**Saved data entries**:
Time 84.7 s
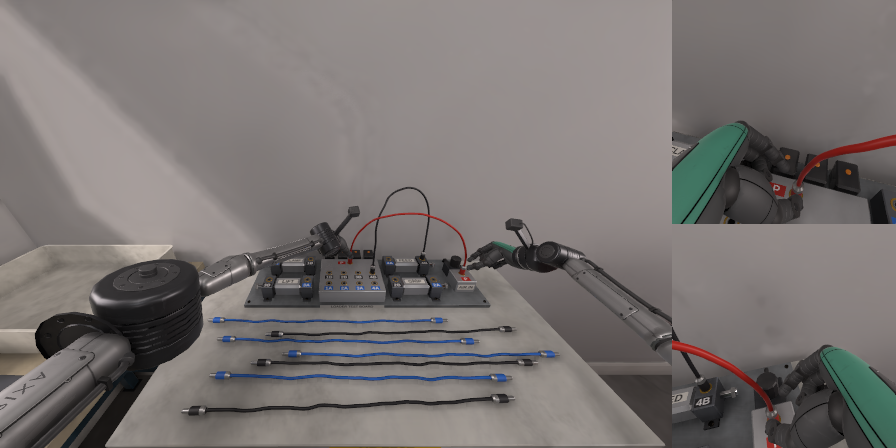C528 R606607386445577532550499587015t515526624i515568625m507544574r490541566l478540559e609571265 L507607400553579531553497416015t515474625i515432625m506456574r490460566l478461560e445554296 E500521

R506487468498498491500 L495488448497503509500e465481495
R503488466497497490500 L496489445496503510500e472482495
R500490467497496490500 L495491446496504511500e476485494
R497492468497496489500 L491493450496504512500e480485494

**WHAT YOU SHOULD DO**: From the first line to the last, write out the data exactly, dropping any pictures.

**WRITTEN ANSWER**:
Time 84.7 s
C528 R606607386445577532550499587015t515526624i515568625m507544574r490541566l478540559e609571265 L507607400553579531553497416015t515474625i515432625m506456574r490460566l478461560e445554296 E500521

R506487468498498491500 L495488448497503509500e465481495
R503488466497497490500 L496489445496503510500e472482495
R500490467497496490500 L495491446496504511500e476485494
R497492468497496489500 L491493450496504512500e480485494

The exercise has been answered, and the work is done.